Increased advertising by companies during September played a role in sustaining strong business output and attracting new clients as the headline Stanbic Bank Purchasing Index (Stanbic PMI) dropped slightly to 54.2 compared to the 56.3 posted in August. The threshold for a positive business outlook is 50.0.
Christopher Legilisho, Economist at Stanbic Bank said, “Strong business output and new order growth were linked to robust client demand, reinforced by effective advertising. Firms foresee healthy client demand conditions over the coming year, with plans alongside to increase investment in advertising and new products. Employment remained healthy in September, with firms stepping up purchases and inventory stocks on the expectation of sustained strong demand.”
The Stanbic PMI is compiled by S&P Global from responses to questionnaires sent to about 400 purchasing managers. The sectors covered by the survey include agriculture, mining, manufacturing, construction, wholesale, retail and services.
The PMI is a weighted average of the following five indices: New Orders (30%), Output (25%), Employment (20%), Suppliers’ Delivery Times (15%) and Stocks of Purchases (10%).
According to the latest survey, the Ugandan private sector remained in growth territory during September. The continued improvement in business conditions was driven by expansions in output, new orders and employment. Demand strength also supported positive output expectations for the year ahead, as firms foresee increased business activity.
Parallel to shorter lead times on inputs, companies continued to raise their purchasing activity amid greater new orders. In turn, firms sought to build inventories further to support future output.
Ugandan businesses are now stepping up their input buying again in a bid to boost inventories further. The rise in purchasing activity came amid another improvement in vendor performance
Meanwhile, despite broadly unchanged staff costs, higher purchase prices pushed total operating expenses up. In line with higher overall input prices, companies signaled a renewed rise in output charges.
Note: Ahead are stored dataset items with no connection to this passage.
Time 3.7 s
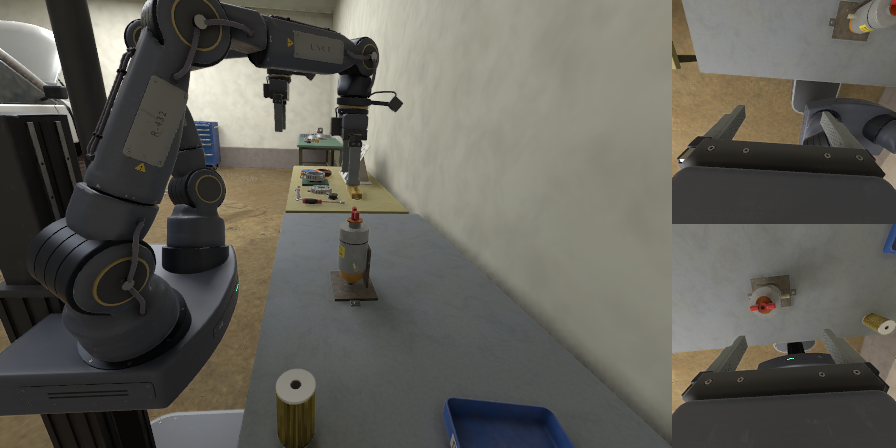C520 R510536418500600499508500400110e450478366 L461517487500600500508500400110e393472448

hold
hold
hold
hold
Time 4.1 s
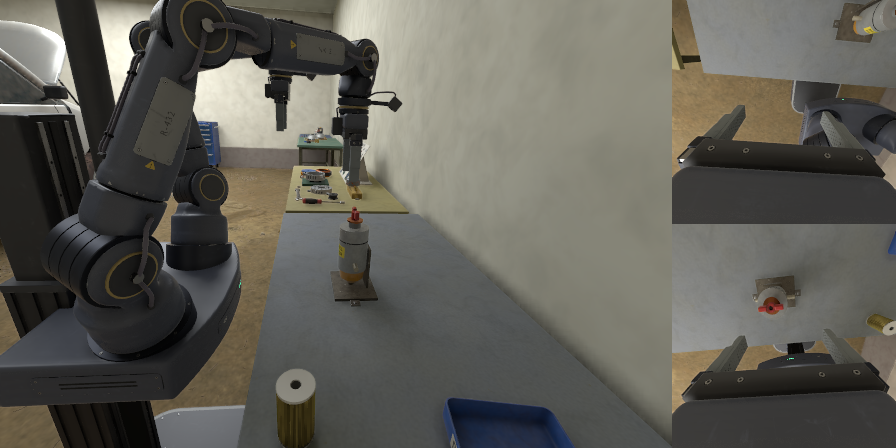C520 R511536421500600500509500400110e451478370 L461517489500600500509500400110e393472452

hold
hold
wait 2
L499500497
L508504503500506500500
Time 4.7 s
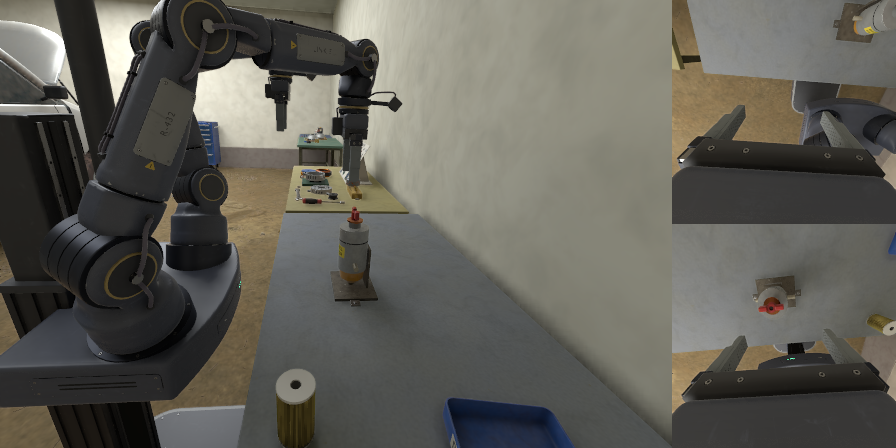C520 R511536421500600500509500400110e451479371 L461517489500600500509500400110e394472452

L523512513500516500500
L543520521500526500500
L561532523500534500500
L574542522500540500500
Legilisho said, “Both input and purchase prices increased relative to August, reflecting higher prices for raw materials as well as higher utility bills. Wage prices broadly stagnated in September as businesses increased output prices, thereby passing the higher costs on to consumers. Positively, this did not translate into high inflation during the month as the rate of inflation declined to 3% year-on-year (y/y) in September from 3.5% in August.”
Although growth in output was broad- based by sector, construction firms noted a renewed decline in new orders during September.
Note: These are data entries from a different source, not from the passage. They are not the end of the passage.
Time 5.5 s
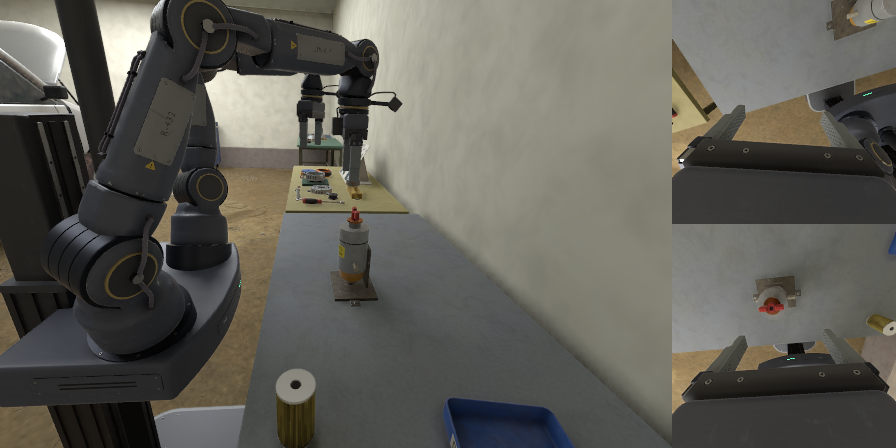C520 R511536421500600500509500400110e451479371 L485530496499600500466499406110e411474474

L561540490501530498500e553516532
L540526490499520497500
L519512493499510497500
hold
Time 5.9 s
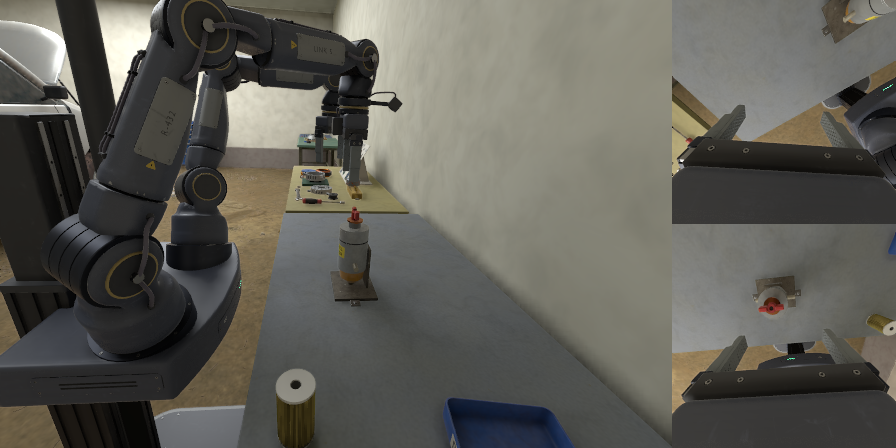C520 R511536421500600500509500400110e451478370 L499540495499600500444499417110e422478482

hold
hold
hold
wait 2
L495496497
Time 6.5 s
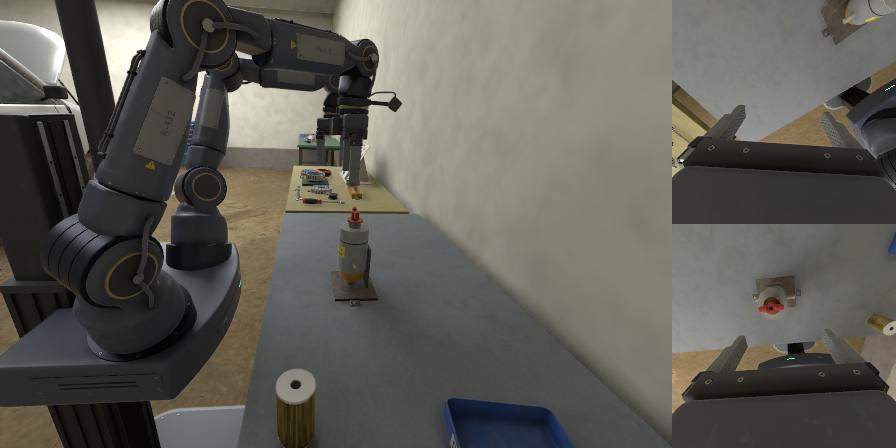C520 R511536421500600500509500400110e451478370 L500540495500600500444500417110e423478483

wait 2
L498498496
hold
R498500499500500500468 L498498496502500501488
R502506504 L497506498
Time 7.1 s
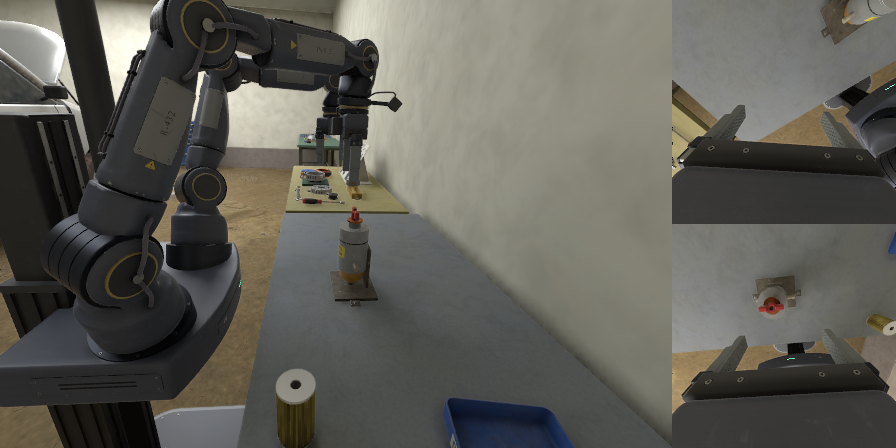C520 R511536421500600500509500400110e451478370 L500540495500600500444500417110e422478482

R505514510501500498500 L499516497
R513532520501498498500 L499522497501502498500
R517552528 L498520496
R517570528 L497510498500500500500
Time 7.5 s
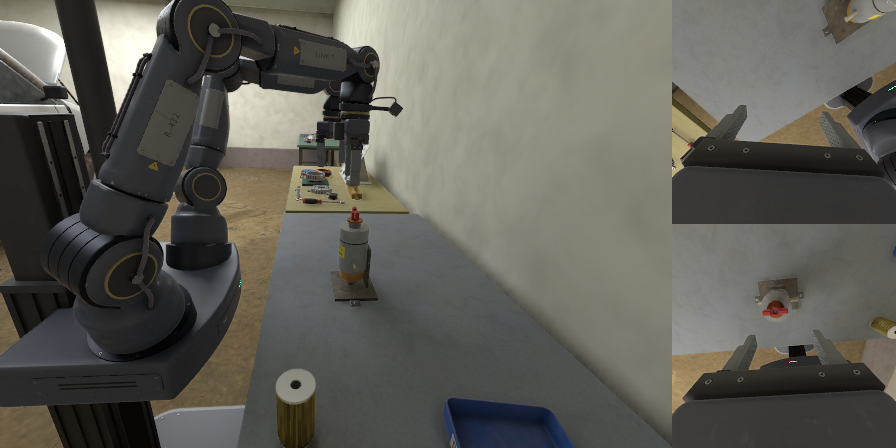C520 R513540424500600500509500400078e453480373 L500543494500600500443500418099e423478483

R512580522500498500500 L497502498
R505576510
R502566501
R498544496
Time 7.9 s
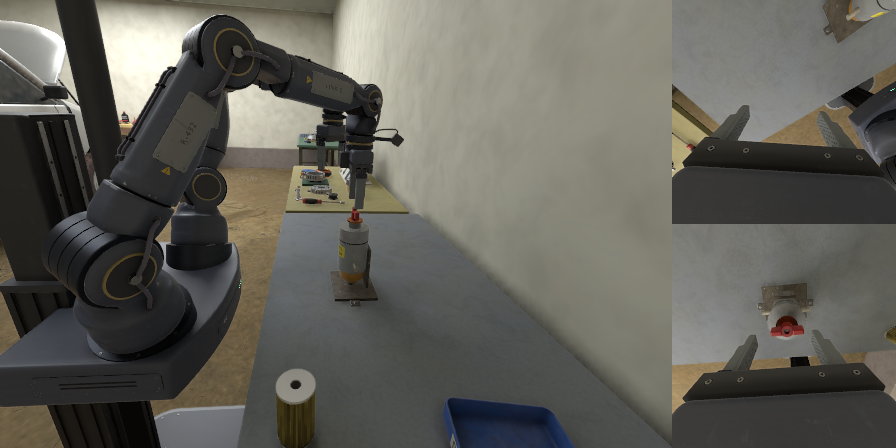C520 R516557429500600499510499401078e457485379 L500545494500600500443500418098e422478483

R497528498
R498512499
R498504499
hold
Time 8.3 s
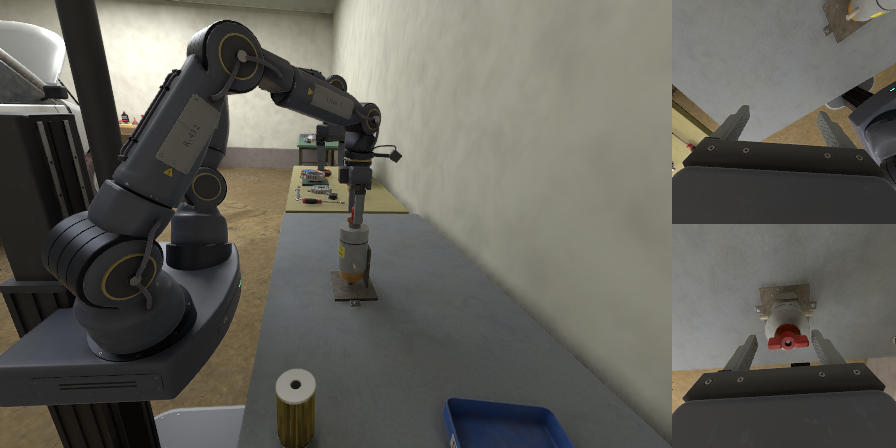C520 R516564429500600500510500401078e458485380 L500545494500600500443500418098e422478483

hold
Overall input costs continued to increase in September, as has been the case in each month since August 2021. Panelists commonly stated that higher utility bills (including water and electricity) and supplier prices were driving factors behind inflation.
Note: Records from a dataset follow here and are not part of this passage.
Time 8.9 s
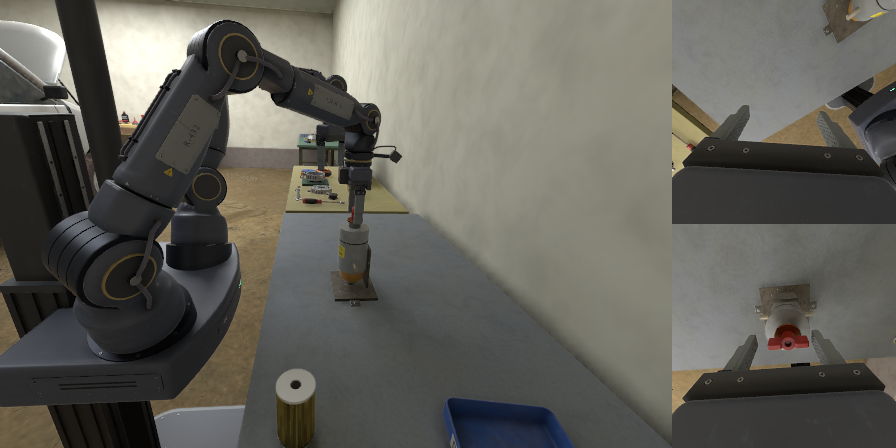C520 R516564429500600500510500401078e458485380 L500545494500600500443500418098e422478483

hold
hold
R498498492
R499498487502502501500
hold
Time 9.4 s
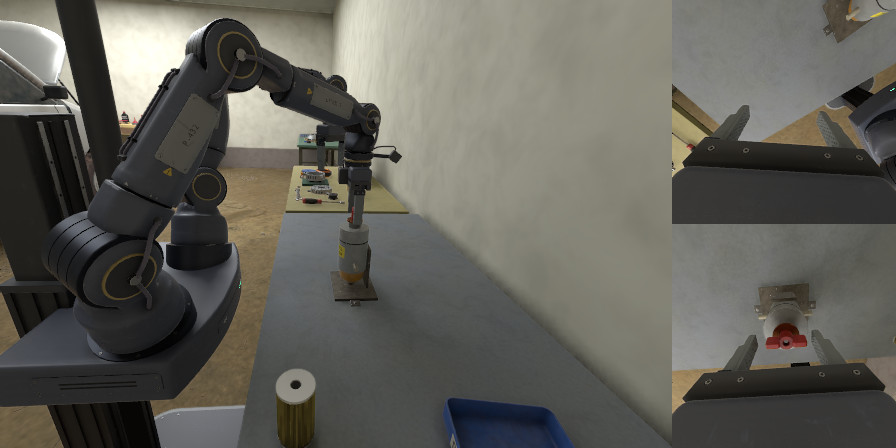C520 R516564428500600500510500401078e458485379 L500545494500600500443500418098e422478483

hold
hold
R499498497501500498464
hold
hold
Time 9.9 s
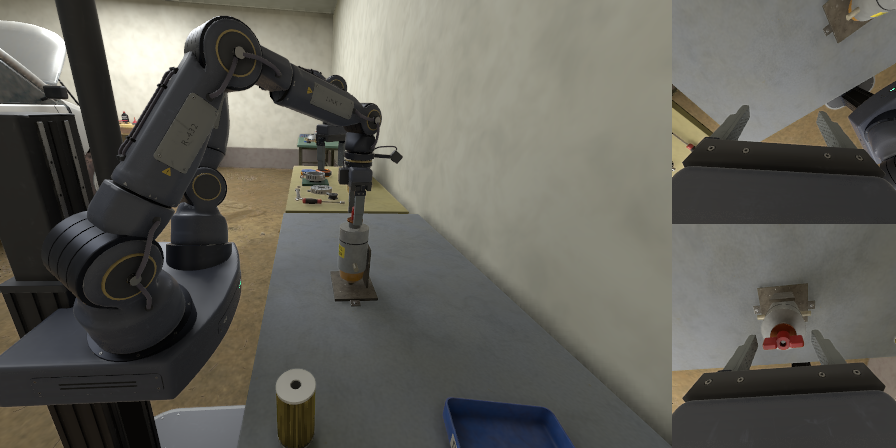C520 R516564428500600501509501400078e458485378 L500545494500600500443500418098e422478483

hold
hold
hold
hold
Whilst staff costs broadly stagnated on the month, purchase prices rose further and pushed up total input costs.
Amid accommodative demand conditions, firms sought to pass- through higher costs to customers. Selling prices increased in September, following a brief decline in August.
In line with greater new orders, Ugandan companies expanded their workforce numbers in September. The current sequence of job creation was extended to a year-and-a-half.
Sufficient capacity enabled firms to resume the depletion of backlogs of work, following a rise in August. Supporting the rise in employment was further business confidence in the year-ahead outlook for output. Optimism reportedly stemmed from planned investment in new products and more planned advertising.